New York City-based artist and designer Dana Tanamachi has learned from the art of her ancestors that “you can make something beautiful from whatever you have.” It’s also what she’s learned from their challenges.

The legacies of her grandmother and great-grandmother have especially shown her “gaman,” a Japanese term meaning “to endure the seemingly unbearable with patience and dignity.”

“This concept has now become an heirloom passed down through the matriarchs in my family,” said Tanamachi in a March 7 keynote presentation at RootsTech 2025.

Keynote speaker Dana Tanamachi speaks at RootsTech in Salt Lake City on Friday, March 7, 2025. | Scott G Winterton, Deseret News

Legacies of perseverance

In 1942, after the attack on Hawaii’s Pearl Harbor the previous December, 120,000 Americans of Japanese descent were forcibly removed from their homes and placed in remote internment camps despite no evidence of wrongdoing.

“For three long years, they endured harsh conditions, the loss of their rights and freedom, and the deep injustice of being treated as enemies in their own beloved homeland,” said Tanamachi.

Yet the band of 18,000 sent to an internment camp in the Arizona desert “began to organize themselves into departments — teachers, doctors and nurses, mess hall cooks and farmers. They began to build a sense of community and order among the chaos.”

Mitsuye “Mitzi” Nimura worked in the sewing department while her mother, with a knack for crafting, would create art, like flowers made of bread dough or tiny umbrellas made of toothpicks and cigarette wrappers.

“It has always impressed me how she was able to create such beautiful things out of the most mundane mediums, even scraps and trash,” said Tanamachi. “I’ve always admired how my elders made the best with what they had.”

Audience members listen as keynote speaker Dana Tanamachi speaks at RootsTech in Salt Lake City on Friday, March 7, 2025. | Scott G Winterton, Deseret News

Mitzi Nimura — Dana Tanamachi’s grandmother — married Tom Tanamachi, whom she met in the internment camp. The couple did all they could after being released from camp to create a happy childhood for their three boys despite limited resources.

Mitzi Tanamach would also carry on her mother’s legacy by making beautiful creations out of whatever was available.

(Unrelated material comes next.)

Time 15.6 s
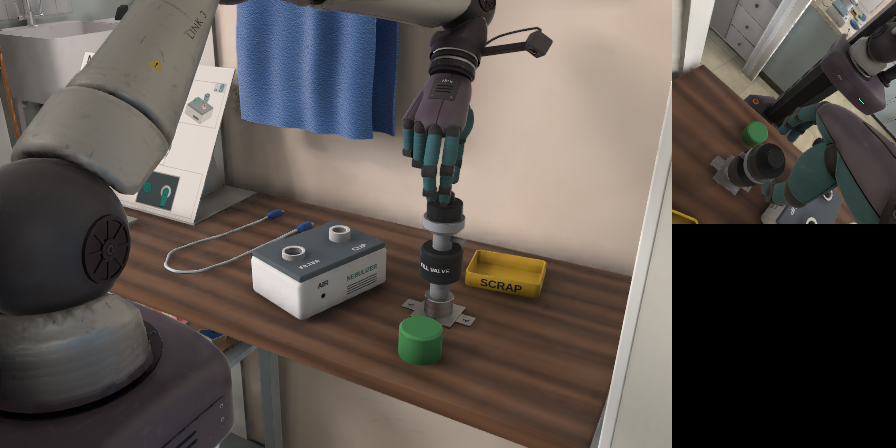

“I recall dresses made from potato sacks, adding her own flair with embroidery and sequin details, and she would make handbags from leftover carpet scraps and denim skirt sets out of old pairs of jeans.”

Tanamachi added: “She put so much love into every piece. I remember feeling so proud wearing her custom creations, and she allowed me to transform into anything my heart desired.”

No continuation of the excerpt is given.